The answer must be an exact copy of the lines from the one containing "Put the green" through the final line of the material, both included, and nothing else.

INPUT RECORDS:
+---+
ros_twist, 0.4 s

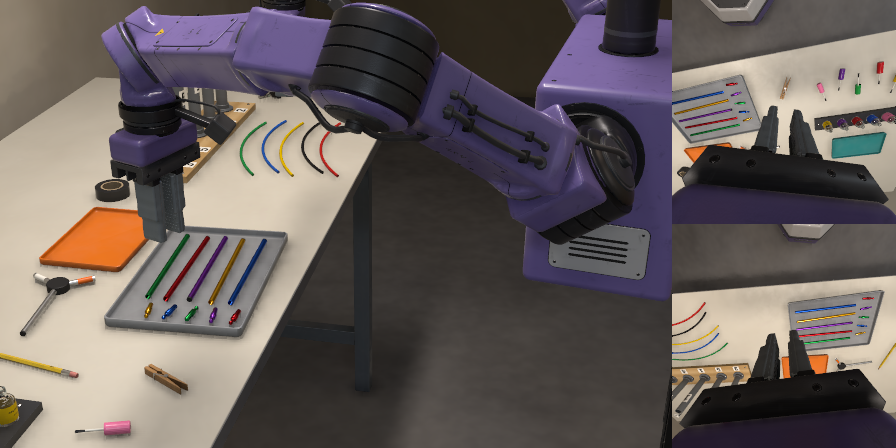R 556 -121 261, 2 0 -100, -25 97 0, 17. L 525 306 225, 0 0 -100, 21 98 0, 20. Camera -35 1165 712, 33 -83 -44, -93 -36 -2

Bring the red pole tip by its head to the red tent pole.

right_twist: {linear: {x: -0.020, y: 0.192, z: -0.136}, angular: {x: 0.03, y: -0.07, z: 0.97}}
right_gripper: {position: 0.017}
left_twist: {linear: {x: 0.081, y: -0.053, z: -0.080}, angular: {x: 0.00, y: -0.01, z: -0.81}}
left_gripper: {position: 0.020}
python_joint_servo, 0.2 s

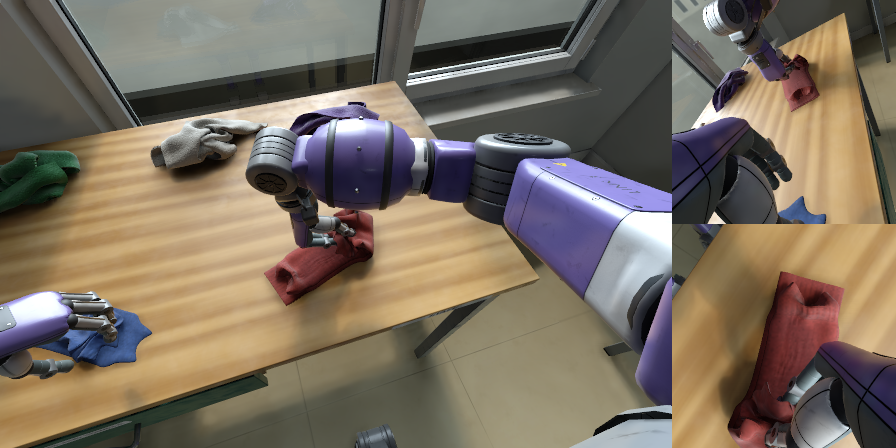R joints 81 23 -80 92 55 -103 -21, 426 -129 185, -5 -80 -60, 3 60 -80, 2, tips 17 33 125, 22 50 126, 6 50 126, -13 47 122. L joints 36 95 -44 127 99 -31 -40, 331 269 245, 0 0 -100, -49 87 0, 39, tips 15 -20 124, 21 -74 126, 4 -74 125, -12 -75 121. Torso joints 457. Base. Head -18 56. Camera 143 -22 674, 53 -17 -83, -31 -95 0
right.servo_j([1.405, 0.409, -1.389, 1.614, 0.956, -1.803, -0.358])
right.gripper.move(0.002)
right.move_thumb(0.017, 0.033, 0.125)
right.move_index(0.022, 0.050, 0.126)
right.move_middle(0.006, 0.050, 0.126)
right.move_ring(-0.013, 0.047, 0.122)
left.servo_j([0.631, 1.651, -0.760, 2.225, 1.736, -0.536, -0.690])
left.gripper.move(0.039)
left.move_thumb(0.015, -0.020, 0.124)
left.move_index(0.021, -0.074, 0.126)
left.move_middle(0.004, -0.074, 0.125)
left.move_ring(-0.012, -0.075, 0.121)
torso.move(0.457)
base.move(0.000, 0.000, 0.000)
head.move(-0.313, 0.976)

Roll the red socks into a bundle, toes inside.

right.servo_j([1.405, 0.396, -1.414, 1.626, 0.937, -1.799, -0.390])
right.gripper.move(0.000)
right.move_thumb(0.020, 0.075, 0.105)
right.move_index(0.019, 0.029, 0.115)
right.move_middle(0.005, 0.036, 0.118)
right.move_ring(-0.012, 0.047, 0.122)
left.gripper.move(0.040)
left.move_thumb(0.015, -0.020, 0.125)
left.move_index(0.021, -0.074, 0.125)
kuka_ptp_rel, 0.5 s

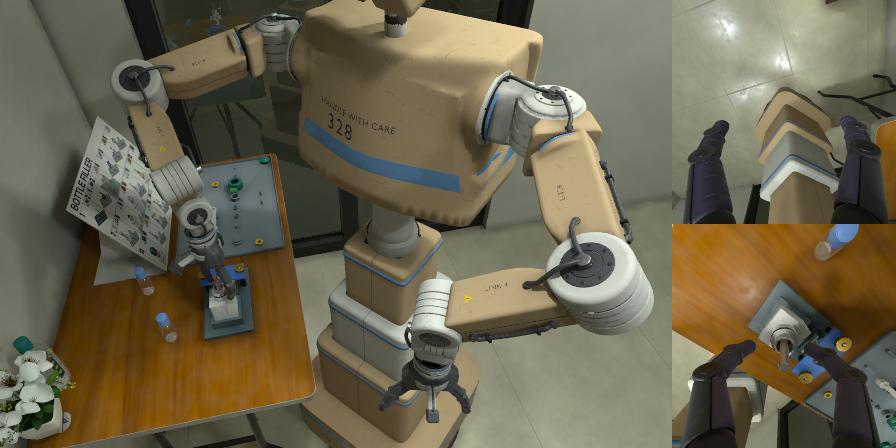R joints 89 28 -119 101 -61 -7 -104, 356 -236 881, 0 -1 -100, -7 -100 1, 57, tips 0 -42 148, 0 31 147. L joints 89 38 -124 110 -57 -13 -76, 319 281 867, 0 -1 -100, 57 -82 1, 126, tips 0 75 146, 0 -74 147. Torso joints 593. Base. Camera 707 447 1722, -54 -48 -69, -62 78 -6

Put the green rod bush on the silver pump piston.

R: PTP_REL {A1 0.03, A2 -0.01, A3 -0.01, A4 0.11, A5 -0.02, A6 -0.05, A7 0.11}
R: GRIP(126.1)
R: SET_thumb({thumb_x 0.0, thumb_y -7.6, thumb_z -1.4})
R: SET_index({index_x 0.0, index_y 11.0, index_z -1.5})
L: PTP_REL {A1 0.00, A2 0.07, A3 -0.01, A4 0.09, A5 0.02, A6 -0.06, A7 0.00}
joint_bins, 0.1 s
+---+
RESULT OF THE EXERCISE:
Put the green rod bush on the silver pump piston.

R: PTP_REL {A1 0.03, A2 -0.01, A3 -0.01, A4 0.11, A5 -0.02, A6 -0.05, A7 0.11}
R: GRIP(126.1)
R: SET_thumb({thumb_x 0.0, thumb_y -7.6, thumb_z -1.4})
R: SET_index({index_x 0.0, index_y 11.0, index_z -1.5})
L: PTP_REL {A1 0.00, A2 0.07, A3 -0.01, A4 0.09, A5 0.02, A6 -0.06, A7 0.00}
joint_bins, 0.1 s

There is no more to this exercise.